Author: Paul Ploumis
06 Jan 2015 Last updated at 07:24:23 GMT
NEW DELHI (Scrap Monster): The Silver prices plunged nearly 22% in 2014. The metal is poised to make strong recovery in 2015, according to analysts. The Silver prices in 2015 will be mainly driven by unprecedented rise in demand from industrial sector. Another key driver for Silver prices is the anticipated drop in gold-to-silver ratio from their 2014 peaks, which should take the prices higher during the year.
According to studies conducted by the World Silver Institute, demand will outstrip supply in 2015. The use of Silver in industrial applications is likely to report robust growth during the year. The use of photovoltaic cells is all set to explode, as many countries including China, Japan and Germany have committed to boost production of solar power. It must be noted that Silver is a key component of photovoltaic cells. Silver’s industrial demand is likely to jump by 350 million ounces by 2018.
With more miners suspending production activities, the mine silver supply is expected to remain constrained. As supplies fail to match demand, prices may trend higher.

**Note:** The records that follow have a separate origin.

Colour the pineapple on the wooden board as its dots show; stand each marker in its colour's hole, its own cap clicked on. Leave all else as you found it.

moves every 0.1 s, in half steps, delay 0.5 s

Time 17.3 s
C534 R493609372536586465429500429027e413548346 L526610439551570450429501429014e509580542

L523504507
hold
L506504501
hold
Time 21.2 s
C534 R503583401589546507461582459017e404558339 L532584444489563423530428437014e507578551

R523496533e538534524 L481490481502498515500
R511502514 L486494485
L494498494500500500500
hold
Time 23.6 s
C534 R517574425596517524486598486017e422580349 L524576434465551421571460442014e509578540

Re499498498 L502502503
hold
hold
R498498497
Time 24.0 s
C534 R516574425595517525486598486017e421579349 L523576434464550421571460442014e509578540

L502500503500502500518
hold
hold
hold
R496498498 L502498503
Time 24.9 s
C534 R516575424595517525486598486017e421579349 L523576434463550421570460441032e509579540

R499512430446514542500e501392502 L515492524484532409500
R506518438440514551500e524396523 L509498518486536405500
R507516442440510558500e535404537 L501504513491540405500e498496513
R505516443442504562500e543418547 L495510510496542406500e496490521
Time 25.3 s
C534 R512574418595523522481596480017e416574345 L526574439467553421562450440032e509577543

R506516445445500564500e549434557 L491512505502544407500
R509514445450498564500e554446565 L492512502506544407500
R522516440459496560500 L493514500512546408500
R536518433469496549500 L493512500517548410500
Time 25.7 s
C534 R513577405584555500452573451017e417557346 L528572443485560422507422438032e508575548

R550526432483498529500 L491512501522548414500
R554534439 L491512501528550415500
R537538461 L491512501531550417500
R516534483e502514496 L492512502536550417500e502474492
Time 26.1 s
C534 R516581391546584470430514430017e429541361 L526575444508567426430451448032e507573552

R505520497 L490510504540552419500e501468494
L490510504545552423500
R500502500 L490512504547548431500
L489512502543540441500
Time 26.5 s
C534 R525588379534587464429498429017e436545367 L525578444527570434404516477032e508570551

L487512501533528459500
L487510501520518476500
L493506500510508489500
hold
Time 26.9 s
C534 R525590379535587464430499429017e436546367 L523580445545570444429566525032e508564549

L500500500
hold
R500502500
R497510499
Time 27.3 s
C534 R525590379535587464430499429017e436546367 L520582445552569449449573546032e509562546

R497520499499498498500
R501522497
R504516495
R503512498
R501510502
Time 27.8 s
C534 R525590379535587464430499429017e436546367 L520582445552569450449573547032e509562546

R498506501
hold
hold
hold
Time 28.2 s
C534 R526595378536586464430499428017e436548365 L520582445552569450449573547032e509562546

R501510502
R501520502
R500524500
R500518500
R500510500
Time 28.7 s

As per current gold-to-silver ratio, 75 ounces of silver are required to purchase one ounce of gold. This is quite high, when compared with historical average of 47 ounces. The current ratio suggests that silver is highly undervalued in comparison with gold. According to analysts, the ratio is likely to drop to 60 ounces during the course of 2015. In other words, silver prices should touch $20 per ounce, which implies 26% upside for the white metal from its current levels.